Group Policy Exemptions using filters
I have set a policy to enforce screensaver with a lockout after 7 minutes prompting for password. I have found that there are a few machines as exemptions. I have made another policy to disable the screensaver for devices that are part of a particular group. I have set a loopback also because the screensaver policy is on the user group policy but I want it applied on a per computer basis. So using filtering I have made it so that the group policy is applied to all users except if you are on one of the "exempt" machines. I run gpresult on the machine and it is getting the correct policies applied however the policy to get the screensaver is applied first which is then preventing the disabled setting for screensaver from running. Is there a way to let the computer policy run before user policy? if so how and is there a better way to do this?
Solution 1:
What Izzy says is fine, if you only needed computer policy. What you are looking for is loopback group policy processing.
Screensaver-related policy settings are user policy settings, so you need to enable loopback group policy processing (Computer Settings - Administrative Templates - System - Group Policy - User Group Policy loopback processing mode) for "Merge" mode (to allow your existing user settings to continue to apply) in a new or existing GPO that already applies to the computers that need "exemption" from the otherwise universal screensaver settings. If you only want this "exemption" to apply to a subset of computers under the OU where the GPO is linked, create a security group containing those computers, add it with permission to "Read" and "Apply Group Policy" to the GPO containing this loopback group policy processing, remove "Authenticated Users" from the permission, and add "Domain Users" (more below) with "Read" and "Apply Group Policy" permission if needed.

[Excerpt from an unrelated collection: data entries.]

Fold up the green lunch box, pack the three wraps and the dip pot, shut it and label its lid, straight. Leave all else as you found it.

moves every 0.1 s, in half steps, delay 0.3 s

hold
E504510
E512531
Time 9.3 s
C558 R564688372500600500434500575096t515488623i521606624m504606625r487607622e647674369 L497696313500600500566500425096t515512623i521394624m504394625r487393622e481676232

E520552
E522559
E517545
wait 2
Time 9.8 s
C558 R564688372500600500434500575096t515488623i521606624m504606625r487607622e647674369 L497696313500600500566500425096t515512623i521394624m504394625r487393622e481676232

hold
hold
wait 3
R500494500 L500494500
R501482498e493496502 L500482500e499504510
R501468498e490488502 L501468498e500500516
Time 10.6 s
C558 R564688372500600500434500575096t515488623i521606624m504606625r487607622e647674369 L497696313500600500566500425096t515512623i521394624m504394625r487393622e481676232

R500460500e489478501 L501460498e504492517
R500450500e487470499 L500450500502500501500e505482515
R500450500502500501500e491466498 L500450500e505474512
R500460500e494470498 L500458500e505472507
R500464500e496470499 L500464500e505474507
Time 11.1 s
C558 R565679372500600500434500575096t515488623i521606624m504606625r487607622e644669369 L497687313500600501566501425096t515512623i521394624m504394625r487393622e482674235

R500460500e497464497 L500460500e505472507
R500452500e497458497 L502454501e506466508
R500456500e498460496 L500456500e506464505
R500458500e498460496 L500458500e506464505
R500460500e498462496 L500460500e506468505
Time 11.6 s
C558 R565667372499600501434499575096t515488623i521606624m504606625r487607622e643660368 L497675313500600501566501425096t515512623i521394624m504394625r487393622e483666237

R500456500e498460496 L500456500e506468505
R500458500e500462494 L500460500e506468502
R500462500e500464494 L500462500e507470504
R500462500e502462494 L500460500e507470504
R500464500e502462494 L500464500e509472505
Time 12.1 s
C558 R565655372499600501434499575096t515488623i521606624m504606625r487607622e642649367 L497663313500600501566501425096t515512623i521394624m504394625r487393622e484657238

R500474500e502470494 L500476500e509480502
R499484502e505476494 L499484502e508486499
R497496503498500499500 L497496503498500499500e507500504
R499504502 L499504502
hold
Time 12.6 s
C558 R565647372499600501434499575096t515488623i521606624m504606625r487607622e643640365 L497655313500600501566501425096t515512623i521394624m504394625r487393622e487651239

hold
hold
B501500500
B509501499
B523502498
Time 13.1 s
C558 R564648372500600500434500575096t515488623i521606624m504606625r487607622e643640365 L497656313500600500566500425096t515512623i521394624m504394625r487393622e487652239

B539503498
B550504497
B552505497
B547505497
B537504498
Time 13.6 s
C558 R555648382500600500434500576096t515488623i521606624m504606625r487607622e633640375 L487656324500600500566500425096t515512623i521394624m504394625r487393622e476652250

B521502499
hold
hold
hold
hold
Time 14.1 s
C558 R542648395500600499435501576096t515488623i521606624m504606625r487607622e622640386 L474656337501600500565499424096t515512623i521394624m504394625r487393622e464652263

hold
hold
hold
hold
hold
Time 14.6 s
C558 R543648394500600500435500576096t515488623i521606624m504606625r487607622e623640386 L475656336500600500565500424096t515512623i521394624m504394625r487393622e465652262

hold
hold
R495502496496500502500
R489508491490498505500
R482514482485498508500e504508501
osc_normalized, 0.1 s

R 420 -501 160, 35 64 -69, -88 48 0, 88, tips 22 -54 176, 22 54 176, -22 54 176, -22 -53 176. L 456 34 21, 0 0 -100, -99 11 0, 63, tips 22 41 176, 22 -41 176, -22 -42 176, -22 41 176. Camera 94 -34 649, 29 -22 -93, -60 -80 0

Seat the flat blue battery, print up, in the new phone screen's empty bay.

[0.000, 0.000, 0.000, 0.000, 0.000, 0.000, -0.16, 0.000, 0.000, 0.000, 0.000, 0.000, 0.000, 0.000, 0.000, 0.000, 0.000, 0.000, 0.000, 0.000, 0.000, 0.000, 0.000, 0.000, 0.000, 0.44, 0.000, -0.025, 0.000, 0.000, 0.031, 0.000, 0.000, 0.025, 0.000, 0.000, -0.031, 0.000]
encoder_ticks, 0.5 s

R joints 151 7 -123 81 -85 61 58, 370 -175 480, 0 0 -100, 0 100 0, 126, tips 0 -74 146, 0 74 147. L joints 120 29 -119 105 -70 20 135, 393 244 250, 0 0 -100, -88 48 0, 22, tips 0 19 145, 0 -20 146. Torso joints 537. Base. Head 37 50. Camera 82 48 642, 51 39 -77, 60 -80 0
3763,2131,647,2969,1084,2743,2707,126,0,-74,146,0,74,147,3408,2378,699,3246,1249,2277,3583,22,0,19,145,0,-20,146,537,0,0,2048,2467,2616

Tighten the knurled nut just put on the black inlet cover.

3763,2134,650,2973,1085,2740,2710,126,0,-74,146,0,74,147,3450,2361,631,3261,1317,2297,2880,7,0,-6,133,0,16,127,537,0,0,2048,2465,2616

Once you've done that, you'll need to set necessary policy settings to "disable" the screensaver settings. Those are user settings, and you can put them into the same GPO where you turned on loopback group policy processing. If you do use the same GPO that sets the loopback group policy processing setting and you've filtered that GPO's application to a security group be sure to add "Domain Users" with "Read" and "Apply Group Policy" permission to that GPO, since the actual application of the user settings happens in the context of the logged-on user, not the computer.
Reboot one of the "exempt" computers and try it out.
When these "exempt" computers are booted they will apply the GPO that enables loopback group policy processing in "merge mode". This means, effectively, that after all the normal user GPO settings apply, a second pass over domain is made, looking for GPOs that contain user settings but that apply to the computer object's location in the directory (think of loopback policy processing "merge mode" as "magically" putting a copy of the user object into the same container as the computer during logon, thereby targeting any user settings in GPOs above the computer to the user, too).
Chances are you're not already using loopback group policy processing so this very simplistic method I've described above will work fine. If you are already using loopback GPO processing then filtering by security group for the "exempt" computers becomes problematic (and beyond what I'm willing to describe in this answer). If you're there already, you should already know how to do what you're trying to do... >smile<
Obviously, I'd recommend reading up in loopback group policy processing and running some tests with a scratch computer in a test OU before you do this to your production computers / OUs. This is one of those cases where understanding the algorithm that the Group Policy client uses to select the policies that apply to the user / computer, rather than just relying on tools like GPMC "planning mode" is a huge win. I'd direct you to an article from Microsoft, but they've got nothing that doesn't suck (i.e. talks about "priority" of GPOs and other such silliness, rather than just explaining the algorithm in detail... >sigh<).
Someday (NOT today, Kyle! I don't have time today...) I'll write up a description of the algorithm for Server Fault.
Solution 2:
A neater way to do this is to apply the screensaver policy only to machines that should have it. It's better than applying the policy to everything, then trying to undo some of it.
You'd do this by filtering the GPO by security group (eg. Screensaver Enabled), and then making all the machines that should have the screensaver GPO a member of the Screensaver Enabled group.
Edit
With so few objects not requiring the GPO, create a security group called Screensaver Disabled, make the target computers a member of this group, edit the security of the Screensaver GPO, add the group Screensaver Disabled, and select the Deny for the Apply Group Policy permission.